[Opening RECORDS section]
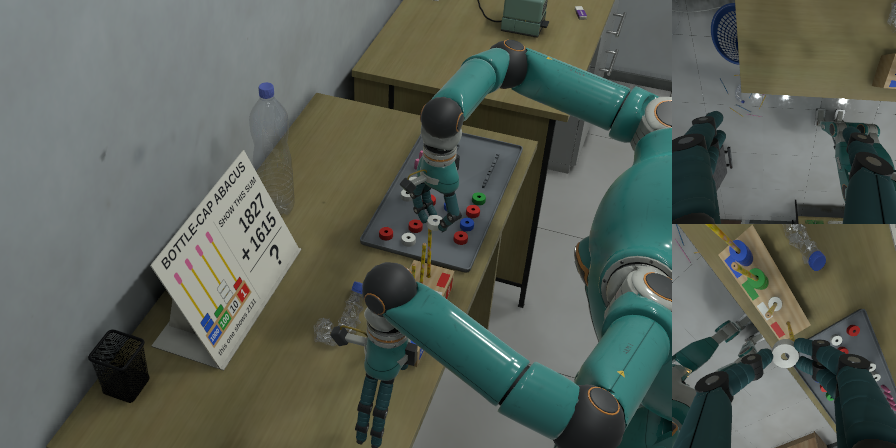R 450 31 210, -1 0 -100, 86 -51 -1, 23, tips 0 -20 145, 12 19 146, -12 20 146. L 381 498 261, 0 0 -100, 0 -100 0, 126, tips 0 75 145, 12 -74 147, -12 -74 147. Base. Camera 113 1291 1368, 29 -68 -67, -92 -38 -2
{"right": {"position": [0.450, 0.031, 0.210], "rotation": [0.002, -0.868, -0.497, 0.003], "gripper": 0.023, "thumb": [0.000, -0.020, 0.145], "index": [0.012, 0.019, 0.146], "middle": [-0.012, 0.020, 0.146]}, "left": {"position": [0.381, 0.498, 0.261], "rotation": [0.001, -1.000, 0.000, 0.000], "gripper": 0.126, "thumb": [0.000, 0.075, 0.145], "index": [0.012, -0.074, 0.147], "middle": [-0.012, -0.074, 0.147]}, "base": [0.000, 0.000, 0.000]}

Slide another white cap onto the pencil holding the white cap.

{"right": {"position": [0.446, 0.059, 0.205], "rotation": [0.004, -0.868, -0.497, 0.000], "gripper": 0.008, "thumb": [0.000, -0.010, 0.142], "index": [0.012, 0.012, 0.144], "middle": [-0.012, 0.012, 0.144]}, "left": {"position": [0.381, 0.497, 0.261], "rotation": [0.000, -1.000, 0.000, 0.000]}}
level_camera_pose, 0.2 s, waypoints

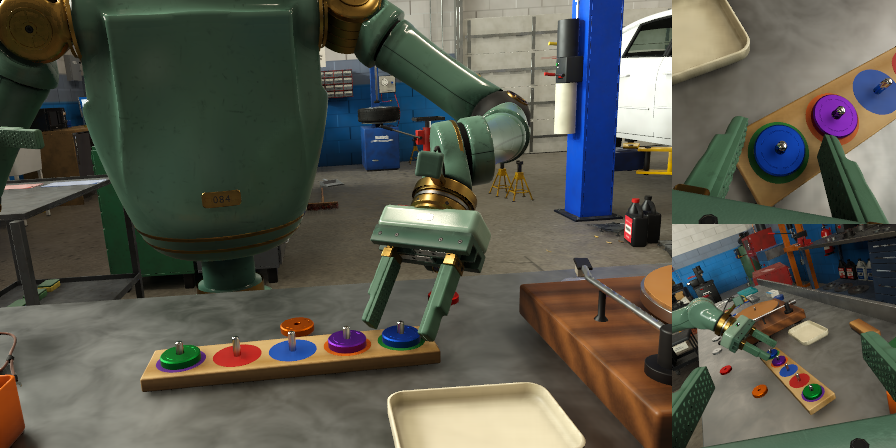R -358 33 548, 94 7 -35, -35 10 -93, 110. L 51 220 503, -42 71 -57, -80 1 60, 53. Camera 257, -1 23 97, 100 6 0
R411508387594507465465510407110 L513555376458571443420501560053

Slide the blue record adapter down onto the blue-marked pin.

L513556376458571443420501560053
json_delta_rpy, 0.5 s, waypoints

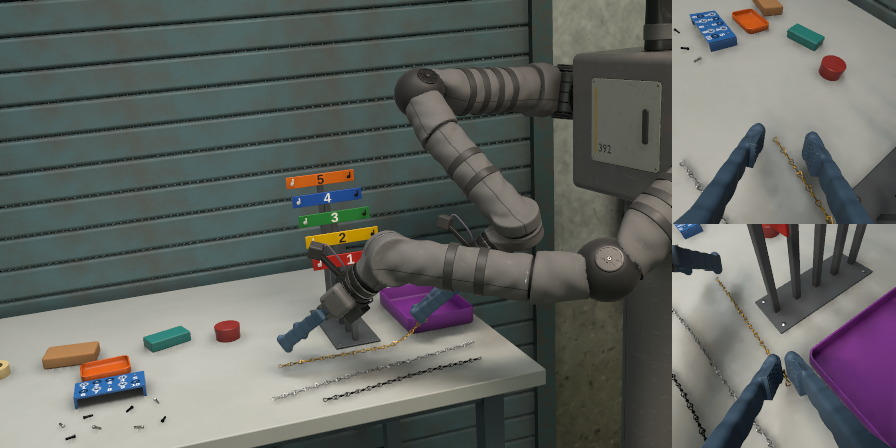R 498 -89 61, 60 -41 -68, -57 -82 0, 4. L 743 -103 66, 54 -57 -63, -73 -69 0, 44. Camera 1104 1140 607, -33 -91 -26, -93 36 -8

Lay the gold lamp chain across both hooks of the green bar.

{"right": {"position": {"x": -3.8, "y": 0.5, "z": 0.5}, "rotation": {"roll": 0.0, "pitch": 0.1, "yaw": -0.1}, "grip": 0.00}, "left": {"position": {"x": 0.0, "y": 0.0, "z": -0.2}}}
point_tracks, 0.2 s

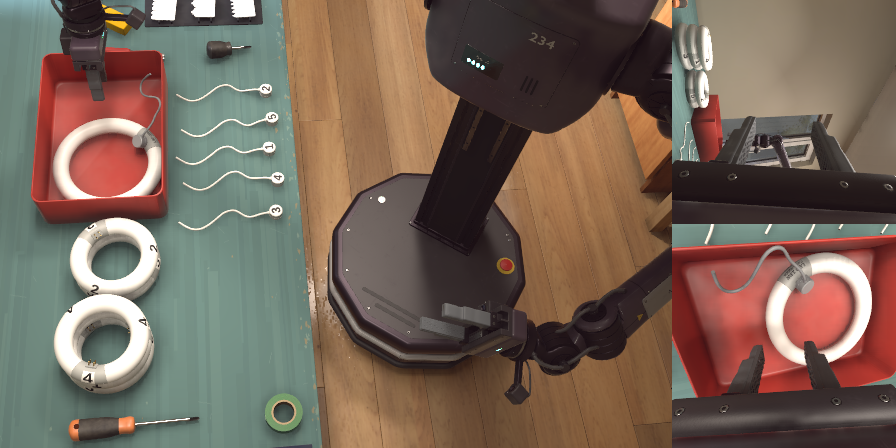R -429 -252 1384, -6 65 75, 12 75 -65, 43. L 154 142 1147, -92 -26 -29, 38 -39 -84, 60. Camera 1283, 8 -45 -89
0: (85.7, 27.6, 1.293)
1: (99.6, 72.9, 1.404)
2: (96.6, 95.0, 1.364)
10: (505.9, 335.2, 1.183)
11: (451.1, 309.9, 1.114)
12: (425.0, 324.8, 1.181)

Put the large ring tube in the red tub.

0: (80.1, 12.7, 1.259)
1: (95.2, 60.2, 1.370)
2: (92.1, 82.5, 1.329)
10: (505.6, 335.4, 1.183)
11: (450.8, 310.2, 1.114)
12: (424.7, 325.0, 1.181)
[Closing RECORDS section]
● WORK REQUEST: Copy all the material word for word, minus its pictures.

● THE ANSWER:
R 450 31 210, -1 0 -100, 86 -51 -1, 23, tips 0 -20 145, 12 19 146, -12 20 146. L 381 498 261, 0 0 -100, 0 -100 0, 126, tips 0 75 145, 12 -74 147, -12 -74 147. Base. Camera 113 1291 1368, 29 -68 -67, -92 -38 -2
{"right": {"position": [0.450, 0.031, 0.210], "rotation": [0.002, -0.868, -0.497, 0.003], "gripper": 0.023, "thumb": [0.000, -0.020, 0.145], "index": [0.012, 0.019, 0.146], "middle": [-0.012, 0.020, 0.146]}, "left": {"position": [0.381, 0.498, 0.261], "rotation": [0.001, -1.000, 0.000, 0.000], "gripper": 0.126, "thumb": [0.000, 0.075, 0.145], "index": [0.012, -0.074, 0.147], "middle": [-0.012, -0.074, 0.147]}, "base": [0.000, 0.000, 0.000]}

Slide another white cap onto the pencil holding the white cap.

{"right": {"position": [0.446, 0.059, 0.205], "rotation": [0.004, -0.868, -0.497, 0.000], "gripper": 0.008, "thumb": [0.000, -0.010, 0.142], "index": [0.012, 0.012, 0.144], "middle": [-0.012, 0.012, 0.144]}, "left": {"position": [0.381, 0.497, 0.261], "rotation": [0.000, -1.000, 0.000, 0.000]}}
level_camera_pose, 0.2 s, waypoints

R -358 33 548, 94 7 -35, -35 10 -93, 110. L 51 220 503, -42 71 -57, -80 1 60, 53. Camera 257, -1 23 97, 100 6 0
R411508387594507465465510407110 L513555376458571443420501560053

Slide the blue record adapter down onto the blue-marked pin.

L513556376458571443420501560053
json_delta_rpy, 0.5 s, waypoints

R 498 -89 61, 60 -41 -68, -57 -82 0, 4. L 743 -103 66, 54 -57 -63, -73 -69 0, 44. Camera 1104 1140 607, -33 -91 -26, -93 36 -8

Lay the gold lamp chain across both hooks of the green bar.

{"right": {"position": {"x": -3.8, "y": 0.5, "z": 0.5}, "rotation": {"roll": 0.0, "pitch": 0.1, "yaw": -0.1}, "grip": 0.00}, "left": {"position": {"x": 0.0, "y": 0.0, "z": -0.2}}}
point_tracks, 0.2 s

R -429 -252 1384, -6 65 75, 12 75 -65, 43. L 154 142 1147, -92 -26 -29, 38 -39 -84, 60. Camera 1283, 8 -45 -89
0: (85.7, 27.6, 1.293)
1: (99.6, 72.9, 1.404)
2: (96.6, 95.0, 1.364)
10: (505.9, 335.2, 1.183)
11: (451.1, 309.9, 1.114)
12: (425.0, 324.8, 1.181)

Put the large ring tube in the red tub.

0: (80.1, 12.7, 1.259)
1: (95.2, 60.2, 1.370)
2: (92.1, 82.5, 1.329)
10: (505.6, 335.4, 1.183)
11: (450.8, 310.2, 1.114)
12: (424.7, 325.0, 1.181)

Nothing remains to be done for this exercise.